Стратегия Ирана — тотальная мобилизация и гибридизация. Страна фактически превращается в укрепленную систему: критическая инфраструктура уходит под землю, ракетные арсеналы рассредоточиваются в горах и пустынях, а подразделения КСИР отрабатывают тактику асимметричных действий против высокотехнологичного противника. Речь идет не о классическом фронтовом столкновении, а о войне на изматывание, где каждый город может стать новой зоной боевых действий, а удары могут быть направлены по чувствительным объектам — от АЭС в Бушере до нефтяных терминалов.
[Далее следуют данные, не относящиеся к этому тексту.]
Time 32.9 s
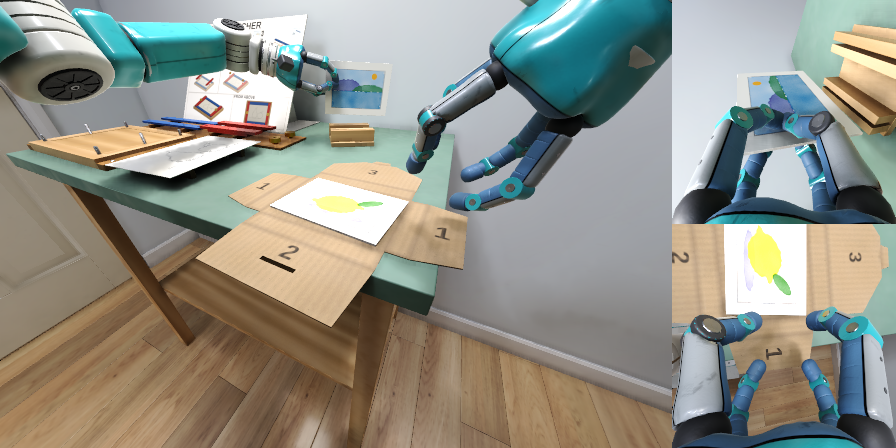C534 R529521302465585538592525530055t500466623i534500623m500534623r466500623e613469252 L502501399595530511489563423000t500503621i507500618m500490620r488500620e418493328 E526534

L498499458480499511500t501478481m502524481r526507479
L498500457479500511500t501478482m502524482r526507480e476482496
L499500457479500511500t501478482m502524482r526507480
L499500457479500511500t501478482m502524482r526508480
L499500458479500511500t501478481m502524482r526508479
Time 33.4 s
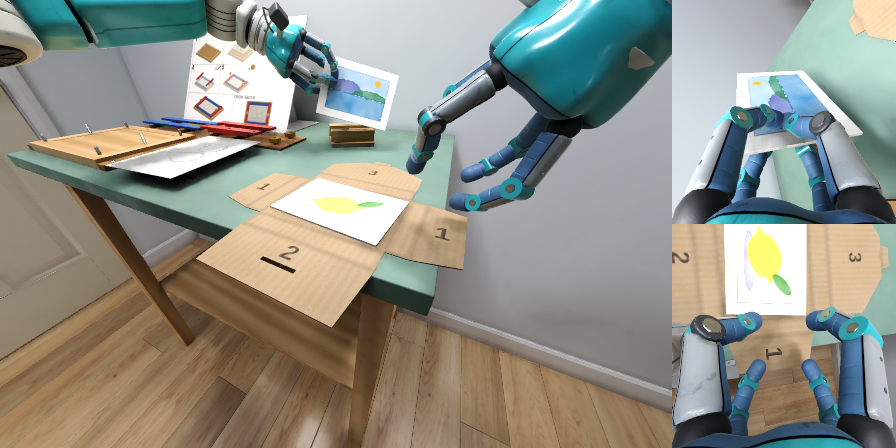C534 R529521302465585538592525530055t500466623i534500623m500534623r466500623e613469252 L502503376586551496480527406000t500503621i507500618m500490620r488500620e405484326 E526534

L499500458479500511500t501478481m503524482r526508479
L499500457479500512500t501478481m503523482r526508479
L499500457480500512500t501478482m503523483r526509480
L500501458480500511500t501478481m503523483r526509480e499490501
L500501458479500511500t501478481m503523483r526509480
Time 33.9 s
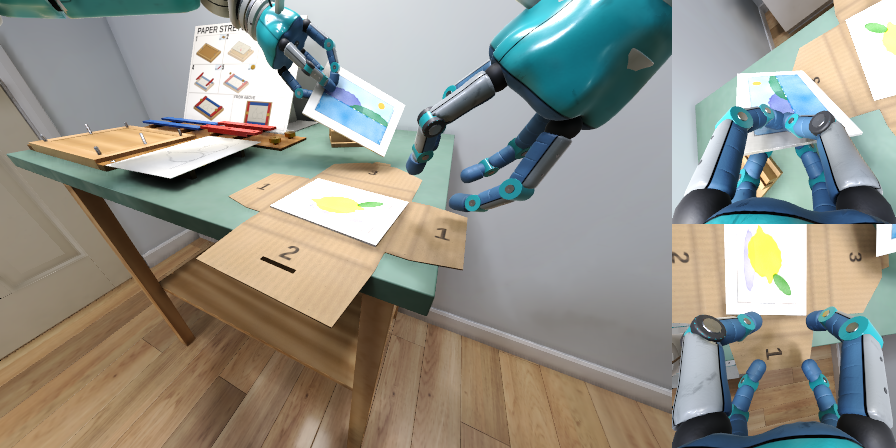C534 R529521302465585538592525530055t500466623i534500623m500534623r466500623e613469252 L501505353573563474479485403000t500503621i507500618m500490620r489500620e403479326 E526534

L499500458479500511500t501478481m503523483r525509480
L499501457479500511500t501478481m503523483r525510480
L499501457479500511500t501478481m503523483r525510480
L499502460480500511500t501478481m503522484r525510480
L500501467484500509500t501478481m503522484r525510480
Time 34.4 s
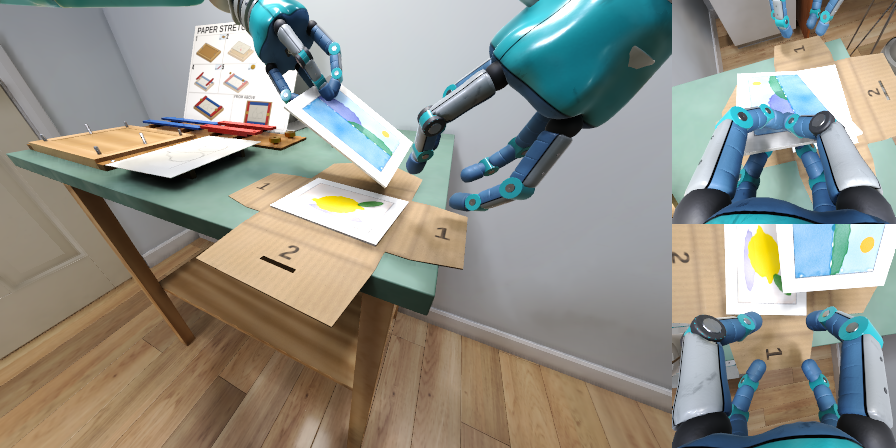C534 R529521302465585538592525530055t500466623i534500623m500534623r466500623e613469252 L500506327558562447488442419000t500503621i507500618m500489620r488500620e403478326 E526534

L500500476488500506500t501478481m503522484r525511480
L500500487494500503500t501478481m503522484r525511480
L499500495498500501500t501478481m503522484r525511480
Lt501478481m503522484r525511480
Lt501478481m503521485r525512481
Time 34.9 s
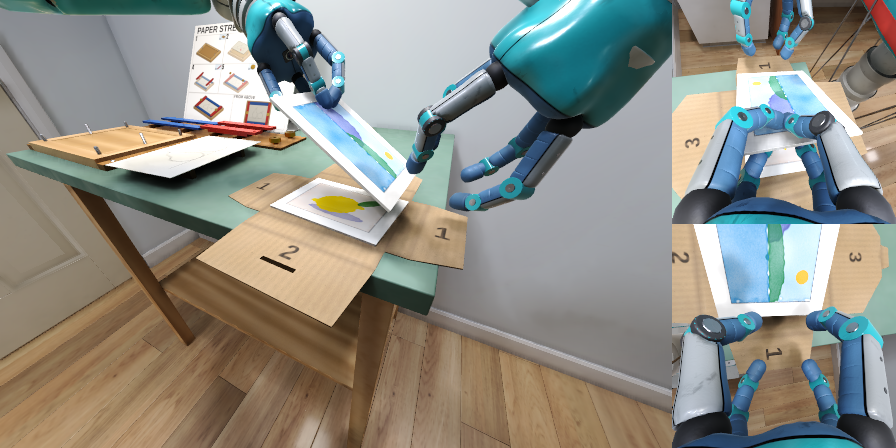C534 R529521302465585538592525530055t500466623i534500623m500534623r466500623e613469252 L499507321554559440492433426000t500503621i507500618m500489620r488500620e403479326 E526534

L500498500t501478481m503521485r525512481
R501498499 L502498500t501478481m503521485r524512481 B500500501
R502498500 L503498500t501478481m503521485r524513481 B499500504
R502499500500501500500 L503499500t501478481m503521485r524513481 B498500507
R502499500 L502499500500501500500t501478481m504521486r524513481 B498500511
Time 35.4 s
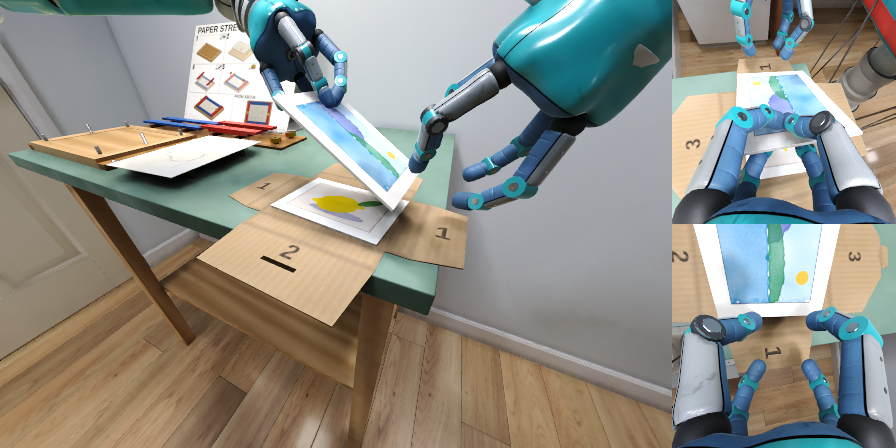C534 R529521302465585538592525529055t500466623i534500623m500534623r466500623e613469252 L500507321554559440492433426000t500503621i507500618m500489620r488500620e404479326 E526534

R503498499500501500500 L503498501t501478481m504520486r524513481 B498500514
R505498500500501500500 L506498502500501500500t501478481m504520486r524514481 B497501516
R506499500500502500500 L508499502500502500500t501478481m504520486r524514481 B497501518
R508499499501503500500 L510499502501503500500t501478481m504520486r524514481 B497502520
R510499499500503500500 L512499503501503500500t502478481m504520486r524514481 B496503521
Иран не строит иллюзий относительно победы в открытой войне. Его стратегия — сделать потенциальную победу Израиля настолько дорогой и разрушительной, чтобы она стала политически и стратегически неприемлемой. Поэтому да, Тегеран исходит из того, что война будет, и готовится к ней не как к параду силы, а как к длительному и тяжелому столкновению, где ставка — взаимное уничтожение инфраструктуры и ресурсов.

— Какие главные уроки иранское руководство и военные вынесли из 12-дневной войны июня 2025 года? И происходят ли сейчас крупные закупки новых вооружений у Китая или других поставщиков?

— Война стала для Тегерана холодным душем и обнажила системные уязвимости, которые теперь устраняются с беспрецедентной скоростью.

Урок 1: Уязвимость перед внутренним шпионажем.
Израильские агентурные сети внутри Ирана оказались фактором колоссального успеха противника. Они обеспечили высокую точность ударов и фактически парализовали оборонительные возможности страны. Война показала, насколько Иран уязвим перед «войной в тени».

Урок 2: Недостаточная эффективность ПВО против высокотехнологичного противника.
Способность Израиля наносить удары даже по объектам с усиленной защитой, включая ядерные, стала приговором для существующей системы воздушной обороны. Тегеран получил прямое доказательство, что старая ПВО не справляется.

Урок 3: Отставание в киберпространстве и гражданской обороне.
Конфликт шел одновременно в физической, цифровой и информационной плоскостях. Иран был вынужден блокировать WhatsApp и другие сервисы, чтобы предотвратить панику, что подчеркнуло слабость киберфронта и отсутствие полноценной системы гражданской обороны. Это привело к ненужным жертвам.

Урок 4: Ненадежность традиционных союзников.
Позиция России, которую в Тегеране восприняли как «молчаливое предательство», стала болезненным уроком. Поставки Су-35 откладывались, а во время конфликта Москва заняла «сдержанно нейтральную» позицию. Это ускорило разворот Ирана в сторону Китая.

Урок 5: Война сплачивает, а не раскалывает страну.
Атаки не привели к внутреннему краху, а наоборот — укрепили национальную солидарность. Для широких слоев населения важность обороны стала не абстракцией, а непосредственным жизненным опытом.

Именно поэтому сейчас Иран проводит почти авральную модернизацию и делает безоговорочную ставку на Китай. Тегеран уже закупает у Пекина современные системы ПВО, такие как HQ-9B, способные работать по малозаметным целям, и ведет переговоры о поставках многоцелевых истребителей J-10C, чтобы закрыть «дыру» в собственном воздушном пространстве.

Речь идет не просто о закупках вооружений — это фундаментальный сдвиг в оборонной доктрине. Иран делает ставку на одного технологически мощного партнера, рассчитывая, что его возможности станут новым щитом Исламской Республики перед следующим, практически неизбежным раундом конфликта.